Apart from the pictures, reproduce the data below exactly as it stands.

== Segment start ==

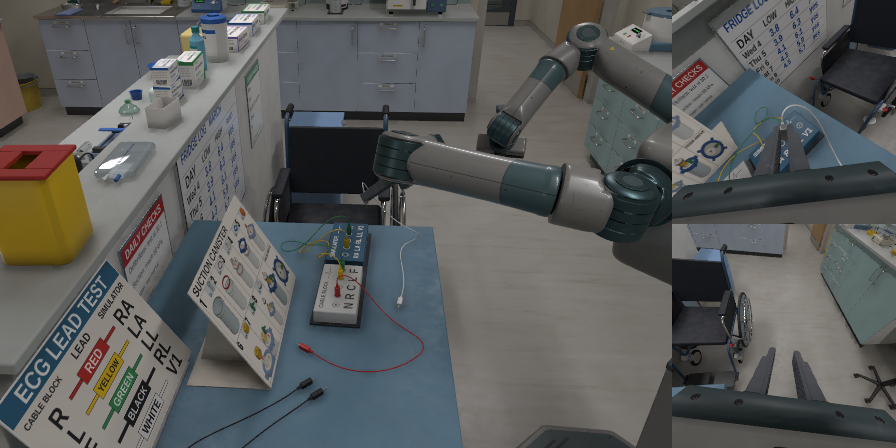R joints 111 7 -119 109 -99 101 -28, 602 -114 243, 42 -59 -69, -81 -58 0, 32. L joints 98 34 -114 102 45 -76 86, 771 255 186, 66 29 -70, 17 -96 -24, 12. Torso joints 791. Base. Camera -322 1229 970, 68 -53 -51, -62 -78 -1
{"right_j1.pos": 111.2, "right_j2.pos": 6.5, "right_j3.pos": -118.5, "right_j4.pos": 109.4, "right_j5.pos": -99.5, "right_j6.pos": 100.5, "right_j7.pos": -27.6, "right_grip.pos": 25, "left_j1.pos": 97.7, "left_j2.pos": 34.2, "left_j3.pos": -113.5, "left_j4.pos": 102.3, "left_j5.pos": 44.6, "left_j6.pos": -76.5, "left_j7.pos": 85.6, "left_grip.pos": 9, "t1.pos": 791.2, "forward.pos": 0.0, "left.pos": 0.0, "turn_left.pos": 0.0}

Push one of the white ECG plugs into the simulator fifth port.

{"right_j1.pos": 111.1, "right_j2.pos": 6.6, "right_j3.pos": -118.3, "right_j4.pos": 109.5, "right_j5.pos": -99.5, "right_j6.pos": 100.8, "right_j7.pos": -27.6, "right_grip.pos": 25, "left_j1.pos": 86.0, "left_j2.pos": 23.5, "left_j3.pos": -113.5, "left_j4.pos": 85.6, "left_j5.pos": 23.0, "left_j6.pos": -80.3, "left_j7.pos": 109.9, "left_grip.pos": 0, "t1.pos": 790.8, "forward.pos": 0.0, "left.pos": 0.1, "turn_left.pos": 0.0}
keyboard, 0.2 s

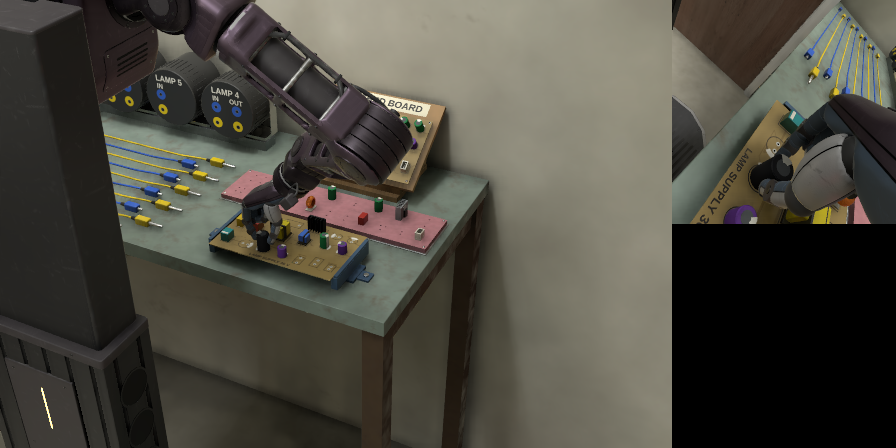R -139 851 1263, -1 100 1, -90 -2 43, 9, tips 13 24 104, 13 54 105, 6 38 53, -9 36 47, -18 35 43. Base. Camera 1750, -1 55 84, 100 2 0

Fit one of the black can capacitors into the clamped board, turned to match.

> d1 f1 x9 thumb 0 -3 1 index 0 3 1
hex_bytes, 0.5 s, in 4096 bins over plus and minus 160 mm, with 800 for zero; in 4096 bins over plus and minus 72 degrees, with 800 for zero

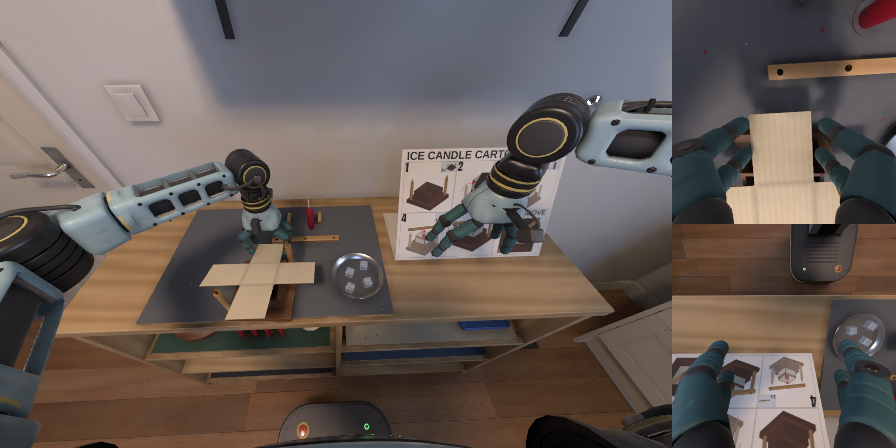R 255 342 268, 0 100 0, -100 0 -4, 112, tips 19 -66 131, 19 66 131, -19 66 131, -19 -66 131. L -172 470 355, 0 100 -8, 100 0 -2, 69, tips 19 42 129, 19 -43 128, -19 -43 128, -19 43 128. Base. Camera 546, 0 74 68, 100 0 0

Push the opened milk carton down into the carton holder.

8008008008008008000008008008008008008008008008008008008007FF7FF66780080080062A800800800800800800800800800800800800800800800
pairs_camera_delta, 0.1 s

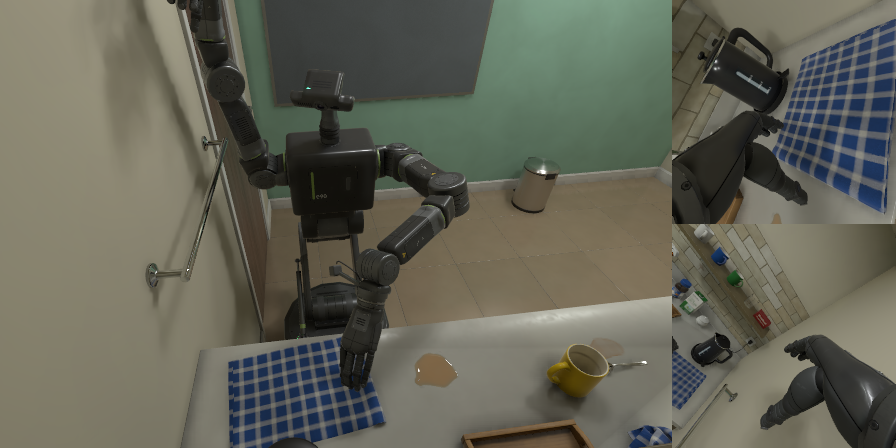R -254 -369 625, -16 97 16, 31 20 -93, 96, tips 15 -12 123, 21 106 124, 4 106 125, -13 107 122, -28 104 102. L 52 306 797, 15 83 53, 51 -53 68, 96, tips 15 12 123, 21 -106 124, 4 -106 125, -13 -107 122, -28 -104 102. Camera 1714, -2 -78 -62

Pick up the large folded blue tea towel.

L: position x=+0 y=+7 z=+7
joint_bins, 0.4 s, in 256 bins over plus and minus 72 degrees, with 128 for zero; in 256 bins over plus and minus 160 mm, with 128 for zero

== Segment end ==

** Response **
R joints 111 7 -119 109 -99 101 -28, 602 -114 243, 42 -59 -69, -81 -58 0, 32. L joints 98 34 -114 102 45 -76 86, 771 255 186, 66 29 -70, 17 -96 -24, 12. Torso joints 791. Base. Camera -322 1229 970, 68 -53 -51, -62 -78 -1
{"right_j1.pos": 111.2, "right_j2.pos": 6.5, "right_j3.pos": -118.5, "right_j4.pos": 109.4, "right_j5.pos": -99.5, "right_j6.pos": 100.5, "right_j7.pos": -27.6, "right_grip.pos": 25, "left_j1.pos": 97.7, "left_j2.pos": 34.2, "left_j3.pos": -113.5, "left_j4.pos": 102.3, "left_j5.pos": 44.6, "left_j6.pos": -76.5, "left_j7.pos": 85.6, "left_grip.pos": 9, "t1.pos": 791.2, "forward.pos": 0.0, "left.pos": 0.0, "turn_left.pos": 0.0}

Push one of the white ECG plugs into the simulator fifth port.

{"right_j1.pos": 111.1, "right_j2.pos": 6.6, "right_j3.pos": -118.3, "right_j4.pos": 109.5, "right_j5.pos": -99.5, "right_j6.pos": 100.8, "right_j7.pos": -27.6, "right_grip.pos": 25, "left_j1.pos": 86.0, "left_j2.pos": 23.5, "left_j3.pos": -113.5, "left_j4.pos": 85.6, "left_j5.pos": 23.0, "left_j6.pos": -80.3, "left_j7.pos": 109.9, "left_grip.pos": 0, "t1.pos": 790.8, "forward.pos": 0.0, "left.pos": 0.1, "turn_left.pos": 0.0}
keyboard, 0.2 s

R -139 851 1263, -1 100 1, -90 -2 43, 9, tips 13 24 104, 13 54 105, 6 38 53, -9 36 47, -18 35 43. Base. Camera 1750, -1 55 84, 100 2 0

Fit one of the black can capacitors into the clamped board, turned to match.

> d1 f1 x9 thumb 0 -3 1 index 0 3 1
hex_bytes, 0.5 s, in 4096 bins over plus and minus 160 mm, with 800 for zero; in 4096 bins over plus and minus 72 degrees, with 800 for zero

R 255 342 268, 0 100 0, -100 0 -4, 112, tips 19 -66 131, 19 66 131, -19 66 131, -19 -66 131. L -172 470 355, 0 100 -8, 100 0 -2, 69, tips 19 42 129, 19 -43 128, -19 -43 128, -19 43 128. Base. Camera 546, 0 74 68, 100 0 0

Push the opened milk carton down into the carton holder.

8008008008008008000008008008008008008008008008008008008007FF7FF66780080080062A800800800800800800800800800800800800800800800
pairs_camera_delta, 0.1 s

R -254 -369 625, -16 97 16, 31 20 -93, 96, tips 15 -12 123, 21 106 124, 4 106 125, -13 107 122, -28 104 102. L 52 306 797, 15 83 53, 51 -53 68, 96, tips 15 12 123, 21 -106 124, 4 -106 125, -13 -107 122, -28 -104 102. Camera 1714, -2 -78 -62

Pick up the large folded blue tea towel.

L: position x=+0 y=+7 z=+7
joint_bins, 0.4 s, in 256 bins over plus and minus 72 degrees, with 128 for zero; in 256 bins over plus and minus 160 mm, with 128 for zero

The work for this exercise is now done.